Things that should never be done again

  

The closing of 19 diplomatic missions by the United States in the Middle East and north Africa.
Yes, we cannot know precisely what the intelligence threat was; and surely it would have been appropriate to close a few missions and to dramatically step up security elsewhere.  But shutting down embassies across an entire region sends a message of weakness and fear, and is nothing less than an embarrassment for an America that remains indispensable to hope for stability and eventual peace in the troubled Middle East.
The release of any Palestinian prisoners convicted of murder beyond those already agreed to by the Government of Israel.
When a peace agreement is signed by the Government of Israel and the Palestinian Authority, it will include provisions for a general release of prisoners held by Israel.  Even then, Israelis—and Jews everywhere—will wince, but the need will be obvious and the benefit clear.  But absent an overall agreement, releasing convicted killers weakens Israel’s strategic position and undermines her case in the war against terror.  Peace talks are critical and concessions will be necessary, but prisoner releases work against Israel’s political goals by generating despair among the families of the victims and angering and demoralizing all of Israel’s citizens.
The issuing of permits for settlements beyond the settlement blocks.
With the world focused on the Israeli-Palestinian talks and with the United States committed to moving the process forward, it was, to say the least, politically unwise for the Government of Israel to approve housing starts in the territories just before the talks were to begin.  Still, there are distinctions to be made here.  Settlement in the major settlement blocks is controversial now because of the special sensitivities surrounding the recently renewed negotiations, but the case can be made that such settlement will not be an obstacle to an eventual agreement.  But approving permits to build in the isolated settlements outside of the blocks—which Israel also did recently—is especially infuriating to America; such construction will be an obstacle to the possibility of peace, and it violates specific commitments given to President Bush in 2004 in which Israel promised to refrain from such activity.

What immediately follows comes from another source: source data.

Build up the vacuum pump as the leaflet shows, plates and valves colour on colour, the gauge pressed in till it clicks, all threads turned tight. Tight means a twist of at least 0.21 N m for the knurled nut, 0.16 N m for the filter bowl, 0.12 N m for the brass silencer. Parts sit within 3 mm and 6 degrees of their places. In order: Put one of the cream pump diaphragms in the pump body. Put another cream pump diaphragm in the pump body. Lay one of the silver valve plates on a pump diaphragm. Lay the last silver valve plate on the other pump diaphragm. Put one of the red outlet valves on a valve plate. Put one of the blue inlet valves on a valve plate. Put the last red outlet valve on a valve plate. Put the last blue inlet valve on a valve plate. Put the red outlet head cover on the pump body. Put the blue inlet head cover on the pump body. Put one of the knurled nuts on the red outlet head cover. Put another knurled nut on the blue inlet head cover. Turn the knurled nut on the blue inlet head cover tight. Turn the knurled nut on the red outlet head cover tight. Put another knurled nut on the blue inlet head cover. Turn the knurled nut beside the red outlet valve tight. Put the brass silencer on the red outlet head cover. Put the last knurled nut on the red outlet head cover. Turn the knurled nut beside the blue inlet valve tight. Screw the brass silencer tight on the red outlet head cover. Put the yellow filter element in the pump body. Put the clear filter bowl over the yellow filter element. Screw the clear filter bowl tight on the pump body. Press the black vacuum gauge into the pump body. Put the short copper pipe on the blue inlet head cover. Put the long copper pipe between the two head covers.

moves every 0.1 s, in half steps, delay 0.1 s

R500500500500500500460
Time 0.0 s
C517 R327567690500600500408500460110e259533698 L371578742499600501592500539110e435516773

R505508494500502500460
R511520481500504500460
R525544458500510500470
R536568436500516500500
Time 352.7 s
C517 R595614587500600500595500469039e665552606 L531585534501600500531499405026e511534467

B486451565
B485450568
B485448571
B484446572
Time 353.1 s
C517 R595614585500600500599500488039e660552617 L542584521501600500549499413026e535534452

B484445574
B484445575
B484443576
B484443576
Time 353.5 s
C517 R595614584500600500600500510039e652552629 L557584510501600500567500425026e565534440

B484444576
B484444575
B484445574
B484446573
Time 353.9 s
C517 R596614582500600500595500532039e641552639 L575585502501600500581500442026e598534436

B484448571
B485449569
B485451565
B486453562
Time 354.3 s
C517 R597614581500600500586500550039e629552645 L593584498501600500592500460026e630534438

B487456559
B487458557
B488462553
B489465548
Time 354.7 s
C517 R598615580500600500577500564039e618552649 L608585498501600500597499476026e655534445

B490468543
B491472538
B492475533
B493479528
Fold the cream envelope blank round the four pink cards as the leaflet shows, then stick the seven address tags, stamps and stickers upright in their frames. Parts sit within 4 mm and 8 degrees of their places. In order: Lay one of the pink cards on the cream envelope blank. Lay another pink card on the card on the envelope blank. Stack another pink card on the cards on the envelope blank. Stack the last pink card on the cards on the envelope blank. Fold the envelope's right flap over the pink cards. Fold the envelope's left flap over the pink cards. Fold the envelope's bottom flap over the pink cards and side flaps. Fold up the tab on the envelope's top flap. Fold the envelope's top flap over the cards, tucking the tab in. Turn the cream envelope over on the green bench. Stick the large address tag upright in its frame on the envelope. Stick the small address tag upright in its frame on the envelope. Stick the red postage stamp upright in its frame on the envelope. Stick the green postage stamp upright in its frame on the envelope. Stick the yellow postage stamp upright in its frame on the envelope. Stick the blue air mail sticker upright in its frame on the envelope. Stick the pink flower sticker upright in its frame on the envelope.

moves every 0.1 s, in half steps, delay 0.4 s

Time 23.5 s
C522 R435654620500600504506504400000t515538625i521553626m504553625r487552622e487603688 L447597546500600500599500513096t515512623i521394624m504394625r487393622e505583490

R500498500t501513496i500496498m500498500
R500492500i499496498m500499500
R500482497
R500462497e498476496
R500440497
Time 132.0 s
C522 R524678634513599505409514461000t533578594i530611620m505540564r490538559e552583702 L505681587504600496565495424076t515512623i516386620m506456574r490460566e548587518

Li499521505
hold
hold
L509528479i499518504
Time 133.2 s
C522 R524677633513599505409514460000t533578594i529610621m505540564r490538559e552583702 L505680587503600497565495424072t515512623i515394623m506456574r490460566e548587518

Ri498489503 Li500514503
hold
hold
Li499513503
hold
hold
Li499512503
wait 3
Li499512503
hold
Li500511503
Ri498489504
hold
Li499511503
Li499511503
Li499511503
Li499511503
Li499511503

The toleration of offensive, racist, or anti-Arab statements by religious leaders employed by the State of Israel.
Rabbis Lau and Joseph have taken office as Chief Rabbis of Israel.  Most Israelis—and most Jews everywhere—have given up on any possibility that the Chief Rabbinate will be a force for enlightenment and understanding in Israel and throughout the world.  My own hope is that they will simply remain silent and cause no more distress to a Jewish world that has been profoundly embarrassed by the endless stream of outrageous statements issuing from Israel’s religious establishment.  But if they and others in Israel’s massive religious bureaucracy—municipal rabbis, rabbinical court judges, kashrut officials—cannot conduct themselves in a way that is consistent with the accepted norms of a democratic society, their ties to the government apparatus must be terminated.  An individual rabbi, of course, is free to say anything that he wishes, but a religious official who takes a salary from the government is not.  The next time such an utterance is made, the statements should be condemned and the official should be fired.  The time has come for zero tolerance of those who abuse their public positions to bring Judaism, a tradition of compassion and respect for difference, into disrepute.